In the biopic "infinity" about Richard Feynman. (12:54) He computes $\sqrt[3]{1729.03}$ by mental calculation. I guess that he uses linear approximation. That is, he observe that $1728=12^3$. Let $f(x)=\sqrt[3]{x}$. Then $f'(x)=\frac{1}{3\sqrt[3]{x^2}}$ and $f'(1728)=\frac{1}{3\sqrt[3]{1728^2}}=\frac{1}{3\cdot 12^2}$. Therefore, $$\sqrt[3]{1729.03}=f(1729.03)\approx f(1728)+f'(1728)(1729.03-1728)=12+\frac{1.03}{3\cdot 12^2}=12.002384\overline{259}.$$
Question 1. If he used the linear approximation, how did he compute $\frac{1.03}{3\cdot 12^2}=0.002384\overline{259}$ by a mental calculation?
Question 2. If he didn't use the linear approximation, what is another method he might have used?
Feynman tells the story in one of his books of anecdotes.
http://www.ee.ryerson.ca/~elf/abacus/feynman.html
$12$ is a very good first approximation and the linear term of the series expansion suffices to get high precision.
$$ \sqrt[3]{1728 + d} = 12\sqrt[3]{1+x} = 12 + 4x + O(x^2)$$
where $d = 1.03$ and $x = \frac{d}{1728}$ is, in Feynman's words, about 1 part in 2000, so that the error term is of order $10^{-6}$.
Feynman says that he computed $12 + \frac{4d}{1728}$ as the approximate value.

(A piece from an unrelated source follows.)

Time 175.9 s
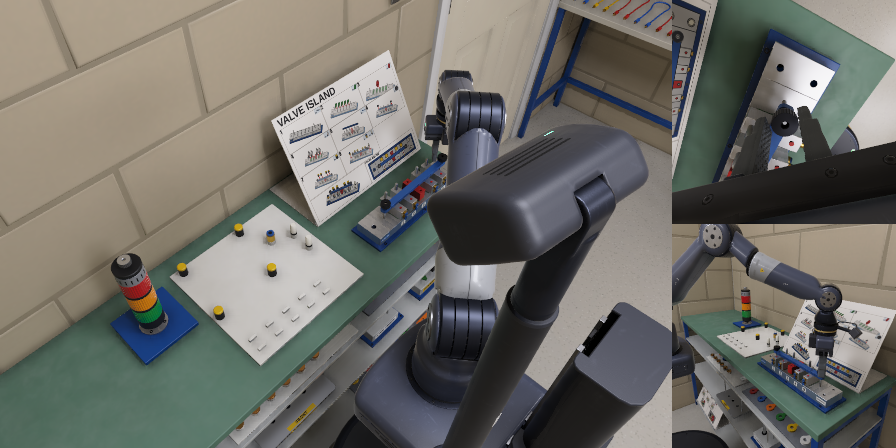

He describes that as though $d=1$ for this part of the calculation, so maybe $12 + \frac{1}{432}$ was what he actually computed. By "adding two more digits" (to 12.002) he seems to mean working out the division in the fraction. It could also mean adding (0.03)/432 as two more decimal digits of accuracy to $(12 + 432^{-1})$, which requires only a multiplication by 3 of an already computed quantity 1/432.

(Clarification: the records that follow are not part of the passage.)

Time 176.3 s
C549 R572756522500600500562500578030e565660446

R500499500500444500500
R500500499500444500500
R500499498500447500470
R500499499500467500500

Feynman's method is the one that would have been immediate for anyone familiar with the binomial series and with $12^3 = 1728$. He said that knew the latter as ft^3/in^3 and other people might know it from the Ramanujan 1729 story. The other ingredient, as Feynman says in the story, was being good at integer division.